= Juho Annala =

Finnish racing driver (born 1984)

Juho Annala (born February 24, 1984) is a Finnish racing driver.

Annala was born in Lapua. After starting in karting, he moved to Swedish, Finnish, and Nordic Formula Ford in 2004, winning the Nordic championship and coming second in both the Swedish and Finnish championships. In 2005, he moved to the British Formula Three Championship driving for Alan Docking Racing in the national class of the championship.
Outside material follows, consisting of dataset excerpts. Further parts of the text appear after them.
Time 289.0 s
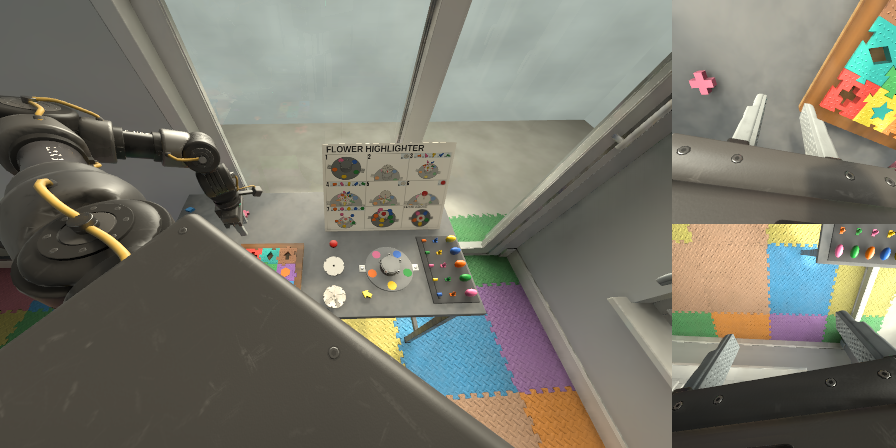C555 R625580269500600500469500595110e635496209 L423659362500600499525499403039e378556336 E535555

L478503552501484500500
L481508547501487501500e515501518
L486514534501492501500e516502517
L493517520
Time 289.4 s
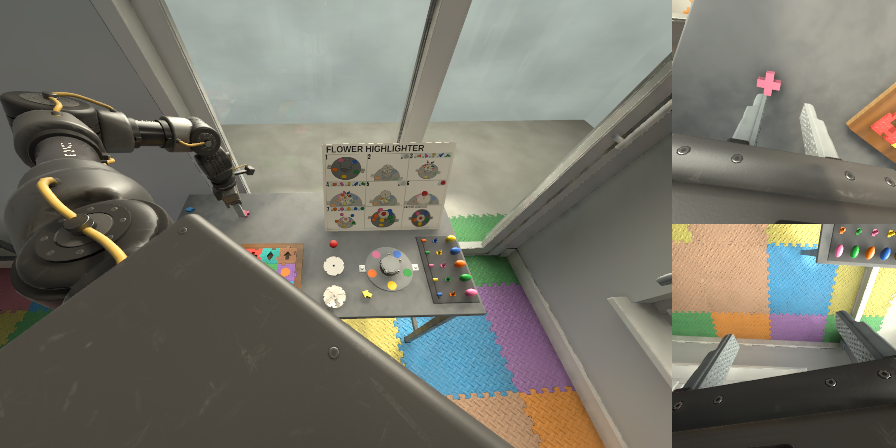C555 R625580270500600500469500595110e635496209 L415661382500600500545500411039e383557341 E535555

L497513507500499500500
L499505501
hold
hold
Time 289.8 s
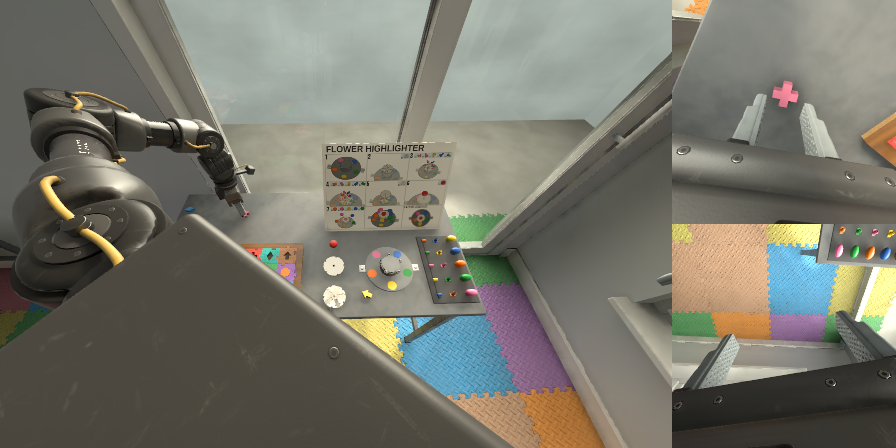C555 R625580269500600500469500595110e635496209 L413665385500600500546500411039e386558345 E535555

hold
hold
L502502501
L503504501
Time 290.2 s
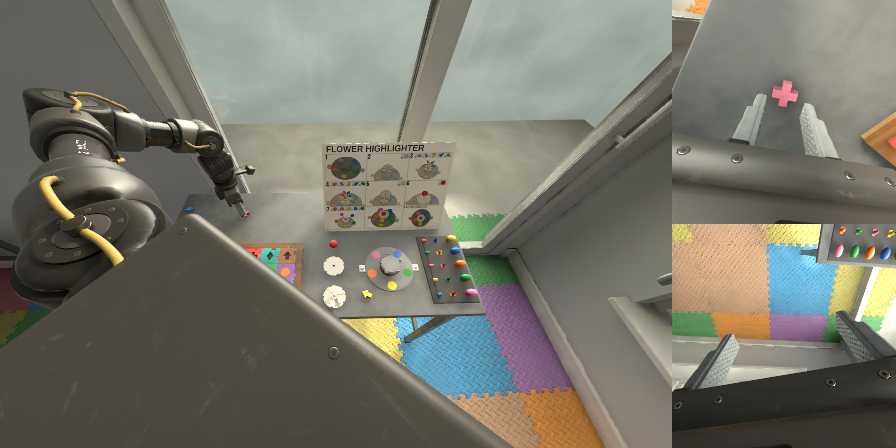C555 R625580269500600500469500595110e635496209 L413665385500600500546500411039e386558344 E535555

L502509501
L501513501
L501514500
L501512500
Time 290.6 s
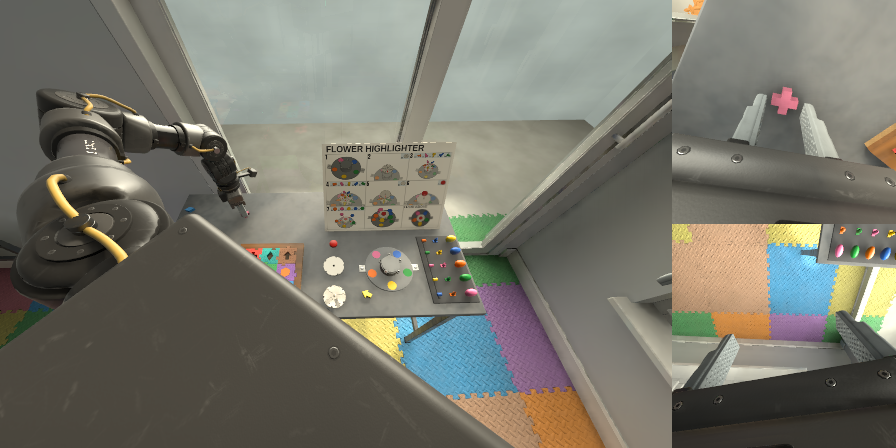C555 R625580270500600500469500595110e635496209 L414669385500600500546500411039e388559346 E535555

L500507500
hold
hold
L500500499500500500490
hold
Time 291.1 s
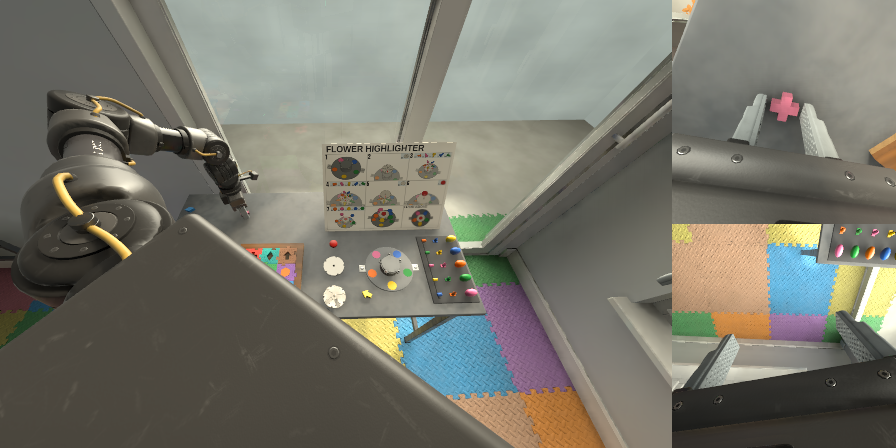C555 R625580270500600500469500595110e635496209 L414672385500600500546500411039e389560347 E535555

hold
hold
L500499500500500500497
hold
He finished sixth in series points scoring three podium finishes. In 2006, he switched teams to Performance Racing Europe and captured three wins and three pole positions on his way to third in the championship. In 2007, he drove in the International Formula Master series for Jenzer Motorsport and finished eleventh in points with a runner up finish at Brno.
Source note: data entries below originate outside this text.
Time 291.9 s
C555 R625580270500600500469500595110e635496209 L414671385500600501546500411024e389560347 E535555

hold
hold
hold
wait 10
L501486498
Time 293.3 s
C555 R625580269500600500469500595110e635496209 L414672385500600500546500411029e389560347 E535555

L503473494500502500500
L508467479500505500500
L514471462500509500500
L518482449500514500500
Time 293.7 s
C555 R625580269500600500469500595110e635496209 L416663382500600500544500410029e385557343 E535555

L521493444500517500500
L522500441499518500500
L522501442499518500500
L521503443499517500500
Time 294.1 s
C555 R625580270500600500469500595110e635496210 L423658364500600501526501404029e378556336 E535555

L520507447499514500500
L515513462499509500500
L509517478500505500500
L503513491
Annala drove in the 2008 Grand Prix of Long Beach, the final Champ Car race, for Rocketsports but was knocked out by mechanical problems after 42 laps after qualifying last. Later in the year, he made two starts in the Finnish Super Touring Championship.

==IndyCar==

Year: Team; No.; Chassis; Engine; 1; 2; 3; 4; 5; 6; 7; 8; 9; 10; 11; 12; 13; 14; 15; 16; 17; 18; 19; Rank; Points; Ref
2008: Rocketsports; 10; Panoz DP01; Cosworth; HMS; STP; MOT^{1}; LBH^{1} 18; KAN; IND; MIL; TXS; IOW; RIR; WGL; NSH; MDO; EDM; KTY; SNM; DET; CHI; SRF^{2}; 47th; 0

¹ Run on same day.

² Non-points-paying, exhibition race.